Is This Ruling Correct?

I’m not so sure it is, but this post is already too long. I might revisit it in the future.

I admire lawyers who make it look easy. Stevie Ray Vaughn had a way of doing that with a guitar.

*Bruce M. Kramer, Oil and Gas Leases and Pooling: A Look Back and A Peek Ahead, 45 Tex. Tech L. Rev. 877, 881 n.28 (2013)

Co-author Travis Booher

Efforts to introduce forced pooling into Texas law continue. House Bill 100, the Oil and Gas Majority Rights Protection Act, has been introduced by Rep. Van Taylor in the Texas legislature. Today’s post summarizes the bill. Upcoming entries will ponder whether it is a victory over the tyranny of the myopic minority or a fascist invasion of our God-given and hard-earned property rights.

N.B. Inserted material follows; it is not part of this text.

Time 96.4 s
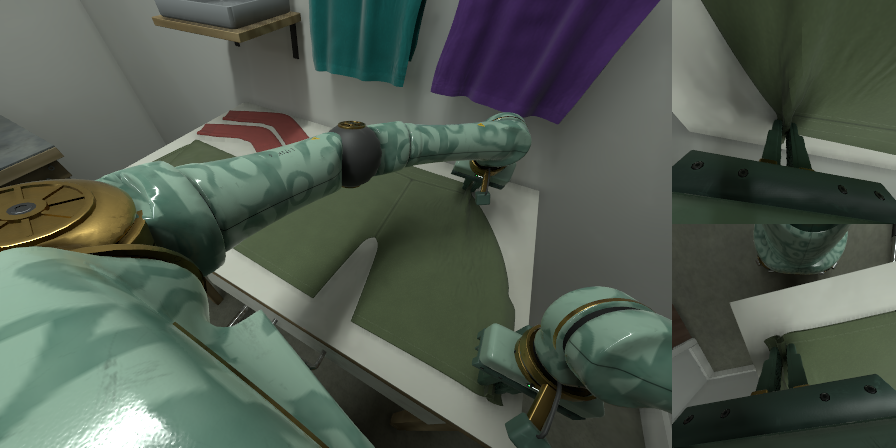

The bill authorizes a working interest owner to apply to the Railroad Commission for an order for the unit operation of a common source of supply or a part of that common source of supply.

The application must:

• Describe the unit area,

• Identify the operations contemplated,

• Include a copy of the plan and all related agreements, such as an operating agreement (including the provisions you would typically find in an operating agreement),

and allege that:

• The minimum required approval of the plan has been met (more on this later),

• Each owner has been given an opportunity to enter into the unit on the same basis, and

• The applicant has made a good faith effort to voluntarily unitize all the interests.

(§ 104.051)

In order to approve an application the Railroad Commission must make these findings after a hearing:

• The plan is reasonably necessary to conduct unit operations and to prevent waste, protect correlative rights and promote the conservation of oil and/or gas,

• The estimated incremental recovery of oil and/or gas is reasonably anticipated to exceed the estimated incremental expense of the operations,

• Productive limits of the common source of supply have been reasonably defined by exploration and development,

• If only a portion of the common source is to be unitized, operations will not have a material adverse effective on the remainder of the common source,

• Unsigned owners have been given a reasonable opportunity to enter into a unit agreement on the same basis as those who have signed,

• The applicant has obtained the permission of a minimum number of working interest and royalty interest owners (see below for percentages),

• Unit expenses to be charged are reasonable and necessary,

• Expenses for operations will be for the common benefit of all interest owners and will be allocated on a fair and equitable basis and will not favor the unit operator over other unitized owners,

• A working interest owner will have a reasonable right to review all records pertaining to operations.

• The plan is, in all respects, fair, reasonable and equitable.


To get a plan approved, the applicant must have a super majority of at least 70% of the aggregate working interest and a super majority of at least 70% of owners of royalty interests that complete and return an approval or ratification and a ballot. (§104.056)

A tract’s fair share of production must measure by the value of each tract, taking into account acreage, quantity of oil and gas from the tract, the geological struture, and other factors. (§104.103)

The operator may charge as much as 300% penalty to workingineerest owners who do not pa their share of expenses, and will have a lien on working interests to secure payment of operating expenses. (§104.108)

Surface use is addressed:

• A conflict between a lease and the unit plan is to be resolved in favor of the unit plan.

• Lease or surface use provisions that conflict with the use of the surface for unit operations so as to render the unit plan uneconomical may be amended by the RRC.


There are provisions for storage of CO2. (§§104.209 and 104.210).

We see benefits to Texas oil and gas production and pitfalls for some royalty and small working interest owners. More to come.